Augmentation des péages autoroutiers : non non, jurait Ségolène. C’est oui oui.

Ecrivain, musicienne, plasticienne
 

Madame Royal est ministre de l’Écologie. C’est une grande spécialiste des éoliennes, ces modernes girouettes : pareille à elles, elle tourne avec le vent.

En décembre dernier, quand s’annonçaient les frimas et que commençait à souffler la bise des augmentations – celles qui arrivent chaque année en janvier après la galette des rois et les soldes du blanc (électricité, gaz, SNCF, timbre, métro, etc.) –, Ségolène Royal nous l’avait juré craché par terre : pas question d’augmenter les tarifs autoroutiers comme le demandaient ces requins qui nous ponctionnent à chaque péage.

Quand la ponction tombait encore dans l’escarcelle de l’État, on se faisait une raison. On se disait que, d’une certaine manière, cela sortait de notre poche pour y retourner. Naïf, d’accord, mais il faut bien garder quelques illusions si l’on ne veut pas être tenté par le suicide. Mais avec le coup de génie du poète Galouzeau de Villepin, l’État s’est débarrassé à vil prix des bijoux de famille au moment où ils commençaient à devenir rentables. Transfert de bénéfices, adieu le retour sur investissement. Une fois de plus, le contribuable s’est retrouvé cocu.

Alors on a bien voulu croire Ségolène quand elle a prétendu voler au secours de l’usager : non non, pas question d’autoriser l’augmentation des tarifs autoroutiers tant qu’elle serait ministre, ou alors il faudrait pour cela lui rouler sur le corps. On l’entend encore, crachant dans le micro à la sortie du Conseil des ministres : « C’est inadmissible.

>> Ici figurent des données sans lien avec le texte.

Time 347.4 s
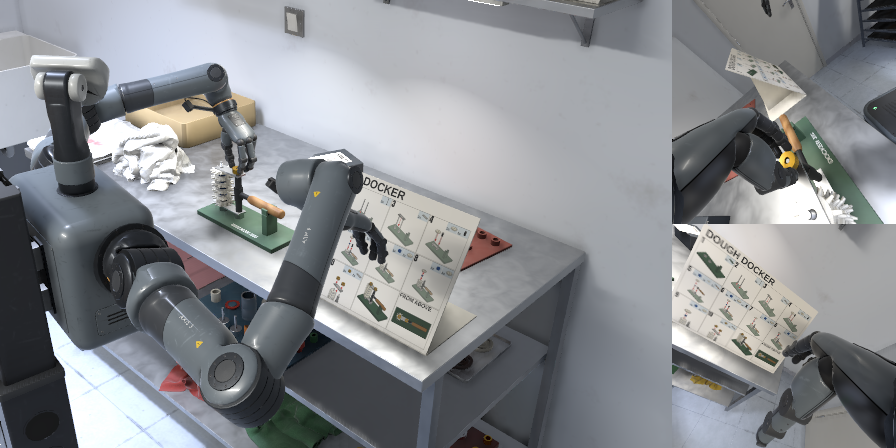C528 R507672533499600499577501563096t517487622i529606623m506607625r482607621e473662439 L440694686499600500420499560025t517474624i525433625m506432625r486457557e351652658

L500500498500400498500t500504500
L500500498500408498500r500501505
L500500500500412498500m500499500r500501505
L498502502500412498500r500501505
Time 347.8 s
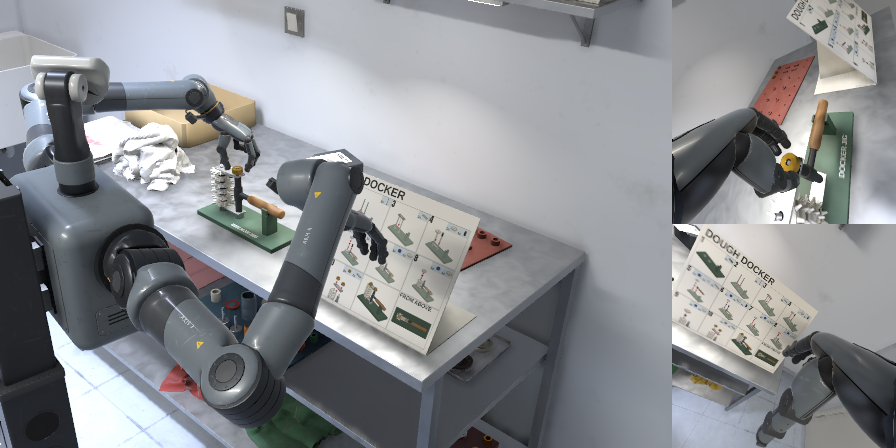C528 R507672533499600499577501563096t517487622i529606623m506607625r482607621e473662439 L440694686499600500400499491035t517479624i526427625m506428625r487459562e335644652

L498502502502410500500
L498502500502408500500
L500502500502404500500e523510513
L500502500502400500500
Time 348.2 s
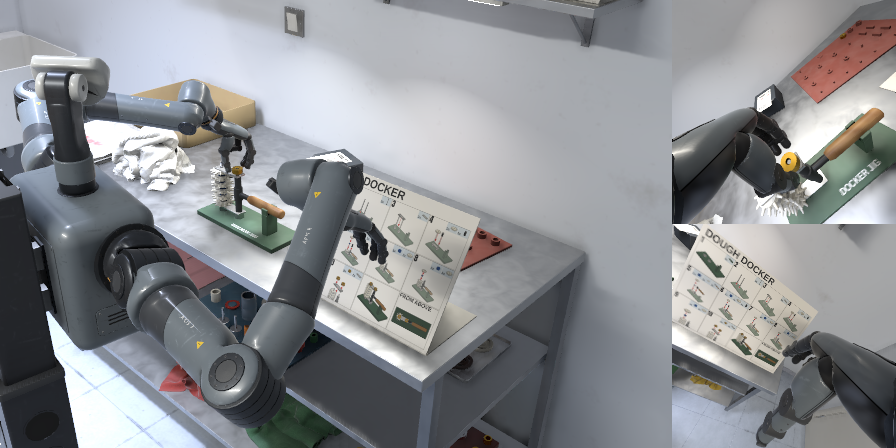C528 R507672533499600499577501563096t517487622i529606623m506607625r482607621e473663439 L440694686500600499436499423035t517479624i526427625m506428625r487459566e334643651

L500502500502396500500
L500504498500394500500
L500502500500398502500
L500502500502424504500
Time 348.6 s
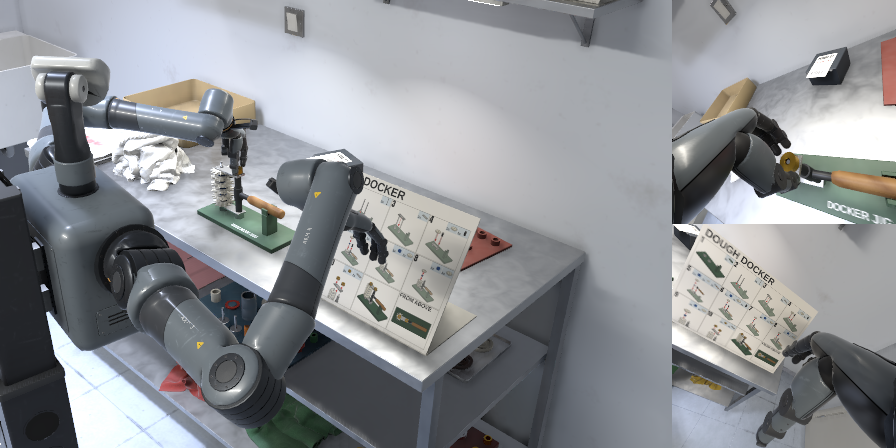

On ne leur [les sociétés autoroutières, NDLR] donnera pas cette autorisation, d’abord parce que le rapport de la Cour des comptes a mis en exergue le fait que les autoroutes ont déjà trop augmenté leurs tarifs par rapport aux droits qui étaient les leurs. Nous allons mettre en place des règles du jeu et je pense que c’est une provocation. Et cette provocation, bien évidemment, n’a pas lieu d’être. Je pense que c’est pour elles un rapport de force, mais là, l’État, au nom des Français et au nom du pouvoir d’achat des Français, va prendre ses responsabilités et va leur rappeler leurs droits et leurs devoirs. » Non mais, de quoi ? Des bretelles dans la soupe, des cheveux dans la salade ?

On allait voir de quel bois se chauffait Ségolène ! Il a même été question de résilier les contrats, voire de « renationaliser » les sociétés d’autoroutes. Et le contribuable benêt (je parle de moi) de se demander bêtement où notre État exsangue pourrait bien trouver les 40 à 50 milliards d’euros nécessaires à ce rétropédalage.

Et trois mois plus tard, que croyez-vous qu’il arriva ? C’est Ségolène qui céda.

On apprend, en effet, en ce lundi pascal que les tarifs autoroutiers vont bien augmenter dans les prochaines semaines. On avance le chiffre de 0,57 %, sans doute début juin, histoire d’en profiter pleinement pour les vacances d’été. Oui, mais il y aura des contreparties, nous assure-t-on : « Les sociétés d’autoroutes devraient s’engager sur un plan d’investissement de l’ordre de 3 milliards d’euros et 15.000 emplois temporaires. » Toujours méfiante, je note que si l’augmentation est ferme, les contreparties sont encore au conditionnel, et l’on sait ce que vaut ce temps si abondamment employé par nos élites. Quant aux emplois temporaires, on les imagine très bien : des emplois aidés de laveurs de pare-brises sans doute, et d’accortes jeunes filles en gilet fluo distribuant de la pub pour McDo aux péages… Bref, de quoi se préparer un brillant avenir de chômeur aidé.